The future of brand exhaustion is still unclear for brands after Brexit


The UK’s withdrawal from the European Union has brought about a series of legal and procedural developments – and still imminent changes – which are expected to have a significant impact on the functioning of fashion brands and luxury product groups. Among the key legal principles which the new post-Brexit reality is still being decided by UK lawmakers is the issue of trademark exhaustion – or in other words, limiting the ability of a trademark holder to exercise control over a product bearing a trademark once it releases – or authorizes the release of – that product on the market.

A fairly rare issue, brand exhaustion (better known as the First Sale Doctrine in the United States) has been cited in a range of fashion and luxury-focused cases in light of the rise in power. of the secondary market. Earlier this year, for example, the Crepslocker dealer pushed back the since trademark case that Chanel filed against it, arguing that Chanel had “no proper basis” for its objections to Crepslocker’s sale of Chanel products. authentic and to the use of the Chanel trademarks, because its “rights in the goods have been exhausted by the sale made in its authorized points of sale in the United Kingdom or in the EU”. The issue has also been raised in an interesting case concerning the Ferrari Testarossa brand, and in a number of cases focusing on the distribution of high-end cosmetics and perfumes in the EU. (In the United States, the first-sale doctrine has recently been used as a defense against trademark cases by Chanel, Nike, and iPhone accessories maker OtterBox, among others.)

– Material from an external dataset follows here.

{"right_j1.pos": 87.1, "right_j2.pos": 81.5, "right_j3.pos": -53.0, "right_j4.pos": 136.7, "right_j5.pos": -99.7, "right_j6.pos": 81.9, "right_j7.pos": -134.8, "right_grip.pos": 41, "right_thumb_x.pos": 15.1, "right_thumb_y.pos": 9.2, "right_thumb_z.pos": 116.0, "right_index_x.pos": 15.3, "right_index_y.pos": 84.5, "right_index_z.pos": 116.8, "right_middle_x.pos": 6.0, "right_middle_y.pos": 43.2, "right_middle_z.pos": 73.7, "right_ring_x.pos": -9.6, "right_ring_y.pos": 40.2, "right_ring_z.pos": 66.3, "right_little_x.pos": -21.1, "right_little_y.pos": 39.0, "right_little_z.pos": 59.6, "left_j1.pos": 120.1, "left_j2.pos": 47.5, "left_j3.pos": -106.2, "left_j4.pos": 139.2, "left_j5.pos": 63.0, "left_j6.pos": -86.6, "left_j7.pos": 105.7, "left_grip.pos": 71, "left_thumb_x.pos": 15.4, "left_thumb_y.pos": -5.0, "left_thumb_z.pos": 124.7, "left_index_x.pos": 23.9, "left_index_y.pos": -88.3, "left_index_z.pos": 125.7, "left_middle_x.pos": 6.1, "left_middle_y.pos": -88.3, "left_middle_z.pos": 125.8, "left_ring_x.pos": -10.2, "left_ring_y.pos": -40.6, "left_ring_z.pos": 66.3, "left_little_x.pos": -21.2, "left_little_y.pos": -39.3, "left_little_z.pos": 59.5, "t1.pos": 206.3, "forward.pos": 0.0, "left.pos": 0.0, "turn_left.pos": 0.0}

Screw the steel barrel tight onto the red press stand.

Under EU law, trademark rights are considered exhausted when a product is placed on the market by the trademark owner (or an authorized agent) anywhere in the European Economic Area, an approach which allows the free movement of goods between EU member states. With the UK having left the EU, it “has the opportunity to decide on its future regime for the exhaustion of intellectual property rights,” said the UK Intellectual Property Office (“UKIPO”) in a released statement. in June.

As UKIPO stated earlier this year, the issue of depletion is “vitally important” because it “underpins parallel trade” – or trade in gray market products (that is, i.e. genuine branded products obtained in one market (i.e. country or economic zone) which are then imported into another and sold). At present, the pre-Brexit rule that the importation of goods into the UK that were originally sold in EU countries is still in effect, meaning that trademark holders whose goods have been placed on the market in the EU cannot prevent their subsequent importation. in the UK and sold there. At the same time, however, products bearing a trademark cannot be imported into the EU from the UK without the consent of the rights holder. “The effect of this is that right holders can prevent goods that have been placed on the market in the UK from being imported into the European Economic Area at the same time,” according to Bristows LLP lawyers Jeremy Blum and Jake Palmer.

To date, the UK government has said it has no preference on the issue of what trademark exhaustion regime to adopt in the future. – with four main avenues raised: (1) the continuation of the current regime at EU level; (2) a national regime in which exhaustion would occur after the goods were first offered by the rights holder (or authorized party) in the United Kingdom; (3) a mixed regime under which the UK could apply different exhaustion standards for different types of IP goods, sectors and / or doctrines; and (4) an international regime in which exhaustion in the UK would occur as soon as the goods are placed on the market anywhere in the world by the rights holder (or authorized party).

Following a consultation period this summer, it is understood that most rights holders are opposed to the implementation of an international system, which would see trademark rights run out in the UK once that a product is marketed anywhere else in the world, thus, largely limiting the ability of rights holders to largely prevent parallel importation. More likely is the continuation of the current EU-wide system, or what is known as the unilateral or UK + regime.

Reflecting on UK options after Brexit, Emily Roberts of Burges Salmon LLP says there is a good chance the country will continue to observe the current system, which would mean “no change in the position on parallel imports “. This option, she asserts, “could be the least expensive for companies dependent on the European Economic Area for the supply of goods and raw materials, although parallel exports from the United Kingdom to the European Economic Area may be prohibited, with a corresponding impact on prices. . It would also allow rights holders to avoid any ‘change in their business models’ that would result from adopting any of the other regimes.

Blum and Palmer echo this, stating that they expect the future trademark exhaustion regime “to look like what it seems most rights holders prefer: a continuation of the current regime with a fallback position of national exhaustion, potentially with bilateral extensions in the event that the United Kingdom accepts trade agreements with other countries. Nevertheless, they warn those who are waiting for a decision on the grounds that “this government has not always acted in the interests of companies”.